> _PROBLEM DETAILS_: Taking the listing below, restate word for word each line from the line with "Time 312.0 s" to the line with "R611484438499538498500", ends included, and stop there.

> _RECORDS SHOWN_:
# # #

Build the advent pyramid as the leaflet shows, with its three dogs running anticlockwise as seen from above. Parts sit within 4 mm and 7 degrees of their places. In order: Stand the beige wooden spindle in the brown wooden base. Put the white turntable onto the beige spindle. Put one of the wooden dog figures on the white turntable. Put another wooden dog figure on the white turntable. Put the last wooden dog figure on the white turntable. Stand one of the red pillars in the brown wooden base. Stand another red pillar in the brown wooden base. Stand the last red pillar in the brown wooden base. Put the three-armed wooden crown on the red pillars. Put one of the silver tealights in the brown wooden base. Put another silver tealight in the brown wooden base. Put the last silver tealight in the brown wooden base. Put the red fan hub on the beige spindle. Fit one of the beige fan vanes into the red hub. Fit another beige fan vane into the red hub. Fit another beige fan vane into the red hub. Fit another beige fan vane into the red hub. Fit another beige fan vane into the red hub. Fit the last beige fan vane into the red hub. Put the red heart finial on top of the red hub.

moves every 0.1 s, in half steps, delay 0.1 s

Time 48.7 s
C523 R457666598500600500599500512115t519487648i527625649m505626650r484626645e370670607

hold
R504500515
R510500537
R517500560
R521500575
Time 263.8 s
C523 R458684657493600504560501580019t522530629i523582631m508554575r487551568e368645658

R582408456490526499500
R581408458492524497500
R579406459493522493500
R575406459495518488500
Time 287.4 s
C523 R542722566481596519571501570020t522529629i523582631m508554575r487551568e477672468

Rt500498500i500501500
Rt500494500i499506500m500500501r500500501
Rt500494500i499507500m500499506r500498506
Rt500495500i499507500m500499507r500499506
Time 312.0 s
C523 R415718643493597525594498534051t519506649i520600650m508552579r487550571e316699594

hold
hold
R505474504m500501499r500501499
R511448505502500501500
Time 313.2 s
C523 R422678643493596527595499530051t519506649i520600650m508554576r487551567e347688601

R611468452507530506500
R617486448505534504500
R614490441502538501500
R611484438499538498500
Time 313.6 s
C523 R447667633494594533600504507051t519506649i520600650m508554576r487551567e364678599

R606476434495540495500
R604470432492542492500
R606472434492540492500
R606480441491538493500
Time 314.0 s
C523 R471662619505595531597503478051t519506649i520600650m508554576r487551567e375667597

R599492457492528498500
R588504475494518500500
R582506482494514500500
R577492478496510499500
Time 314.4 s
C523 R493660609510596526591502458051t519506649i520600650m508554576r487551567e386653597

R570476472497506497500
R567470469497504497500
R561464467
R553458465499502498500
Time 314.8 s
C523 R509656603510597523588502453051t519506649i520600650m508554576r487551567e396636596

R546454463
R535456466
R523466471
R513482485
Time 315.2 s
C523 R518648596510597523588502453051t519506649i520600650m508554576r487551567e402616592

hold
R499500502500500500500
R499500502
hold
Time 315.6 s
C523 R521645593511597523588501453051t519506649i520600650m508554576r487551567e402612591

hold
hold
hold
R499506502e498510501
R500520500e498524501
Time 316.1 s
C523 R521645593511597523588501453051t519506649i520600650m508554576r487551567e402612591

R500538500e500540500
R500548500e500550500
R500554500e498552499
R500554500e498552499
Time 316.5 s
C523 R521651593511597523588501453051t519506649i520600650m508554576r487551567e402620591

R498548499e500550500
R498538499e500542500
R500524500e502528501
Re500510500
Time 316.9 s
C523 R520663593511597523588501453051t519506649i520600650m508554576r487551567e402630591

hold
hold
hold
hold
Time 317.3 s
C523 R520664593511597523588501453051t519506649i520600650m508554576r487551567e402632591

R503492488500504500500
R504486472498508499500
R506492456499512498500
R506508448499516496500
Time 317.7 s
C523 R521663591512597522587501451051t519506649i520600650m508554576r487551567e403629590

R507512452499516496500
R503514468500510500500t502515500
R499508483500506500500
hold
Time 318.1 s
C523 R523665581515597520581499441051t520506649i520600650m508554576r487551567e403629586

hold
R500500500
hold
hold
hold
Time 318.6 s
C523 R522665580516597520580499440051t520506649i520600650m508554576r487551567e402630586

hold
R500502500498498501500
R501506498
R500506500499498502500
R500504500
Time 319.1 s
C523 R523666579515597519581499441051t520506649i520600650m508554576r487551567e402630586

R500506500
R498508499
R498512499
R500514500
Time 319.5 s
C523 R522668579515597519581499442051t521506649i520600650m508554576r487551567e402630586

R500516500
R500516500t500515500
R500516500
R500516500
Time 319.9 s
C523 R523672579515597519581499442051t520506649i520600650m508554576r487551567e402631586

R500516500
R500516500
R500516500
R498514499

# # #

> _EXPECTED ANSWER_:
Time 312.0 s
C523 R415718643493597525594498534051t519506649i520600650m508552579r487550571e316699594

hold
hold
R505474504m500501499r500501499
R511448505502500501500
Time 313.2 s
C523 R422678643493596527595499530051t519506649i520600650m508554576r487551567e347688601

R611468452507530506500
R617486448505534504500
R614490441502538501500
R611484438499538498500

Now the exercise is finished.